C is `20%` less efficient than A. A and B together can finish a piece of work in 16 days. B and C together can do it in `18 6/13` days. In how many days can A alone finish the same piece of work?

To solve the problem, we need to determine how many days A alone can finish the work, given the efficiencies of A, B, and C. ### Step-by-Step Solution: 1. **Understanding Efficiency**: - Let the efficiency of A be \( E_A = 100 \) (arbitrary units). - Since C is 20% less efficient than A, the efficiency of C will be: \[ E_C = E_A - 0.2 \times E_A = 100 - 20 = 80 \] 2. **Finding Efficiency of B**: - A and B together can finish the work in 16 days. Therefore, their combined efficiency is: \[ E_{A+B} = \frac{1}{16} \text{ (work done per day)} \] - Thus, the equation for their efficiencies is: \[ E_A + E_B = \frac{1}{16} \] - Substituting \( E_A = 100 \): \[ 100 + E_B = \frac{1}{16} \] 3. **Finding B's Efficiency**: - Rearranging gives: \[ E_B = \frac{1}{16} - 100 \] 4. **Finding Efficiency of B and C**: - B and C together can finish the work in \( 18 \frac{6}{13} \) days, which is equal to \( \frac{240}{13} \) days.
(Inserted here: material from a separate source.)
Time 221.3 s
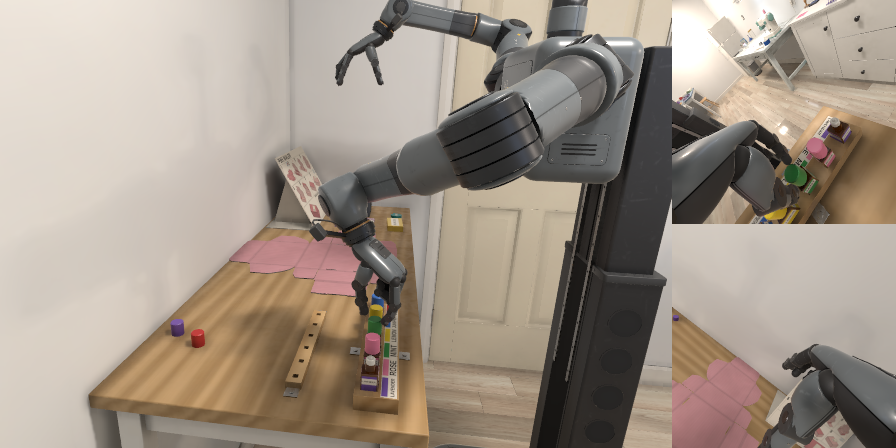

Therefore, their combined efficiency is: \[ E_{B+C} = \frac{1}{\frac{240}{13}} = \frac{13}{240} \] - Thus, the equation for their efficiencies is: \[ E_B + E_C = \frac{13}{240} \] 5. **Substituting C's Efficiency**: - We know \( E_C = 80 \), so: \[ E_B + 80 = \frac{13}{240} \] 6. **Solving for B's Efficiency**: - Rearranging gives: \[ E_B = \frac{13}{240} - 80 \] 7. **Finding A's Work Alone**: - Now, we have the efficiencies of A, B, and C. To find how many days A can finish the work alone, we use: \[ \text{Days taken by A} = \frac{1}{E_A} \] - Since \( E_A = 100 \): \[ \text{Days taken by A} = \frac{1}{100} \] ### Final Calculation: To find the total days A can finish the work alone: \[ \text{Days taken by A} = 100 \text{ days} \] ### Conclusion: A alone can finish the work in **100 days**.